Fix OOB read / segfault when reading SHAPE-scalar HDF5 datasets

[SimonPinches]

Fix OOB read / segfault when reading SHAPE-scalar HDF5 datasets

Closes #51. Alternative to #52.

Problem

Reading GGD geometry data segfaults inside the HDF5 reader, e.g.:

ids.grid_ggd[0].space[0].objects_per_dimension[3].object[0].geometry[0]

crashes with SIGSEGV in __intel_avx_rep_memcpy (see the backtrace in #51).

Root cause

HDF5HsSelectionReader computes dim = dataset_rank - AOSRank. For a *_SHAPE
dataset whose rank equals the AOS depth, dim == 0 while rank > 0.

readIntNDFromBuffer and readDoubleNDFromBuffer then take the rank != dim
branch and unconditionally append a trailing value-dimension index before
computing the flat offset:

std::vector<int> indices = current_arrctx_indices;   // size == rank
indices.push_back(0);                                // -> size rank + 1
int index = hdf5_utils.indices_to_flat_index(indices, hsSelectionReader.getDataSpaceDims());
memcpy(*data, v + index, shape * sizeof(int));

indices_to_flat_index iterates indices.size() times reading dataSpaceDims[i],
so the extra element reads one past the dims array and folds it into the offset.
The resulting index is out of range and the memcpy reads unmapped memory.

Notably, the buffered write path (fillFullBuffers()) already handles this
correctly — it guards the same push_back with if (request_dim != 0) and, when
dim == 0, indexes directly from the AOS indices. The read-from-buffer functions
were simply missing that guard.

Fix

Mirror the existing write-path guard into both read functions: only append the
trailing index when dim != 0; otherwise address the scalar directly from
current_arrctx_indices. Minimal, symmetric with fillFullBuffers(), and it
lets the read return the correct value instead of crashing.

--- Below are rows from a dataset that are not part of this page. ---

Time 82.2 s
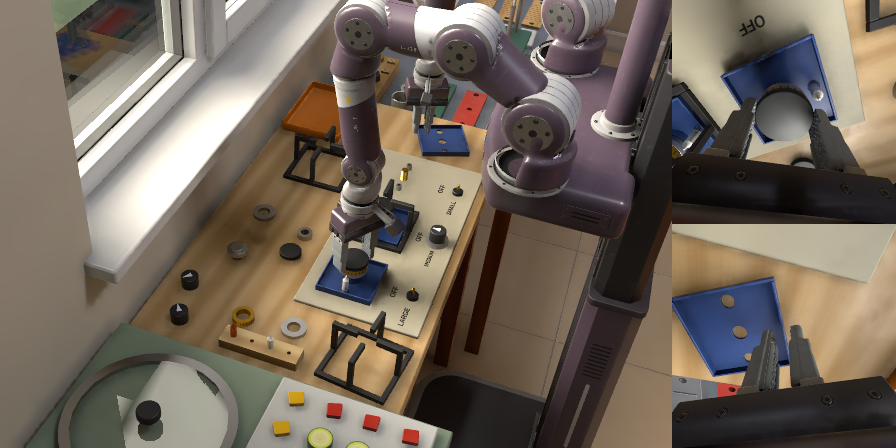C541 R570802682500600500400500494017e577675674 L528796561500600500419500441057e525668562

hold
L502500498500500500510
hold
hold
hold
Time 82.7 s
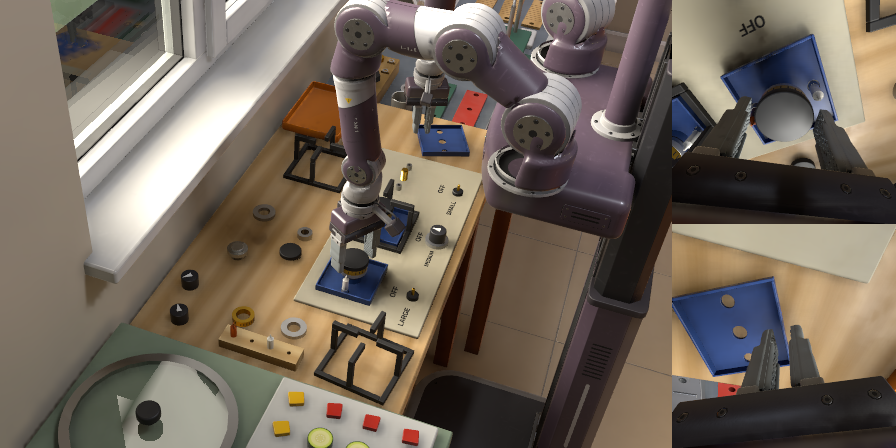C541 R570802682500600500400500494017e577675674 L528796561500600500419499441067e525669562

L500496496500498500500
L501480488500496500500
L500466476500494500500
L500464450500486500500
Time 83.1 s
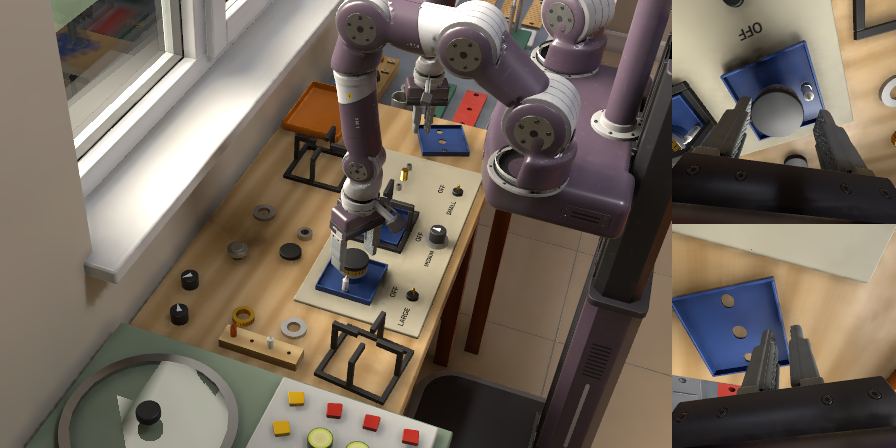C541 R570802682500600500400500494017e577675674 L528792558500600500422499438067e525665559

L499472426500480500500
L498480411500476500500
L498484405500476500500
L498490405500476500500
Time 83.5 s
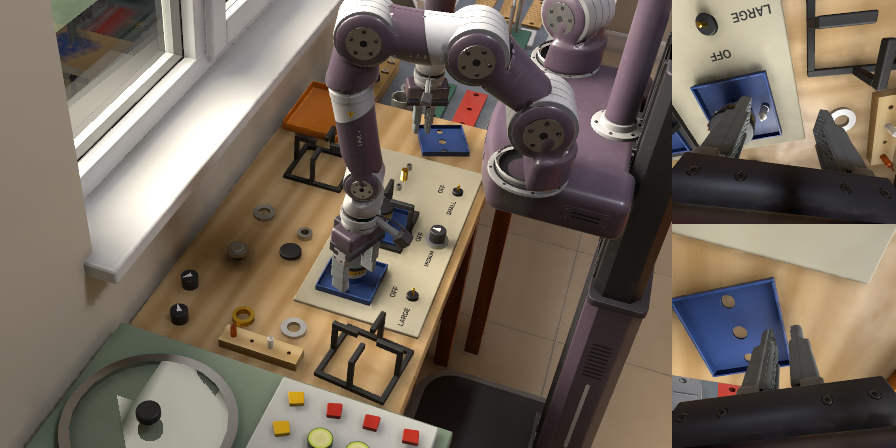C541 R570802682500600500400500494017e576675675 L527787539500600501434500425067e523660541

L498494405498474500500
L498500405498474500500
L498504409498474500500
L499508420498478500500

Why this as an alternative to #52

#52 addresses the same issue from the caller side by adding rank checks in
readPersistentShapes_Get / _GetSlice that throw an ALBackendException when
the SHAPE-dataset rank does not match arrctx_indices.size() + 1. That removes
the undefined behaviour, but for the reproduction case the rank is exactly
arrctx_indices.size(), so the guard converts the crash into a thrown
exception — the GGD geometry still cannot be read. (The PR description for #52
also describes a conditional-push_back fix and a write-path change that are not
present in its diff.)

This PR instead fixes the indexing at its source, so the affected reads succeed.
The two approaches are not mutually exclusive: #52's guard could be kept as a
defence-in-depth safety net (with its condition relaxed so it does not reject the
legitimate rank == AOSRank SHAPE case), but it is not required once the
indexing is correct.

Verification

Reproduced the crash on the released IMAS-Core/5.6.0 modules (both intel-2023b
and foss-2023b) with the script from #51 → SIGSEGV (exit 139).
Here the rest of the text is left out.